Fray Bernardino me lo había pedido ya
desde muy antiguo, desde el tiempo en que fuera maestro en el colegio de Santa
Cruz de Tlatelolco me lo tenía pedido y luego más tarde, cuando
comenzó la investigación de las cosas de estos pueblos, que muchos
no aprueban que fray Bernardino ande estudiando las idolatrías de los
mexicas, vuesa merced bien lo sabe. Son muchos los que desconfían y temen sus
pesquisas, y el Santo Oficio tiene prohibido que se publiquen libros en
náhuatl, que es la lengua natural de esta nación, por lo que nuestro hermano se
ha visto en la necesidad de traducir su obra al castellano. Pero ni aun en castellano
quiere el Santo Oficio que se impriman los textos sagrados de los mexicas y le
quitaron sus papeles, le apartaron sus secretarios y no lo dejaron trabajar,
que aquello fue una grandísima amargura para nuestro hermano, porque lo acusan
de difundir las idolatrías y maldades de los mexicas, de lo que él se defiende
argumentando que de igual modo que el médico conoce el cuerpo y la enfermedad
para curarla, así el predicador y el misionero deben conocer los vicios de la
república para enderezar contra ellos su doctrina. Pero es en vano, que tengo
para mí que las razones del Rey y el Santo Oficio son de otra índole que las de
fray Bernardino y nunca alcanzarán un acuerdo. El Santo Oficio y el Rey
pretenden el poder y dominio de los pueblos, en tanto que fray Bernardino sólo
busca la salvación de las almas.
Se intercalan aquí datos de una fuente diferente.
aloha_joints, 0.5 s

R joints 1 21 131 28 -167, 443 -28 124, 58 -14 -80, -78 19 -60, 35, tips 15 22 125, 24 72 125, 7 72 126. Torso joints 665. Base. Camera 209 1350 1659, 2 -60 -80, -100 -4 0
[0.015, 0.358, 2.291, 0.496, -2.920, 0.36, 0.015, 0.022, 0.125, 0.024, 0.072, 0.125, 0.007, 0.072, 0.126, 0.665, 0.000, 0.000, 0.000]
Ahora que soy viejo puedo
decirlo claramente, que ya nada me importa lo que hagan con mi cuerpo
y nada pueden con mi alma.
Fray Bernardino desde siempre ha
escuchado con atención a los ancianos que le contaban cosas de los
antiguos mexicas, que son los señores que había en el valle del Anáhuac cuando
los españoles llegamos, y luego todo lo escribía muy menudo y prolijo
en papelones de corteza de amate, que son doce libros los que tiene escritos en
cuatro grandes volúmenes con dibujos bellísimos, esos dibujos que tanto
admiraban a nuestro pintor Antonio Ribera, que era de Marchena, e influyeron
tanto en su pintura. ¡El Ribera era un artista! Puede apreciarlo en el
retrato que me hizo, que está en la antesala.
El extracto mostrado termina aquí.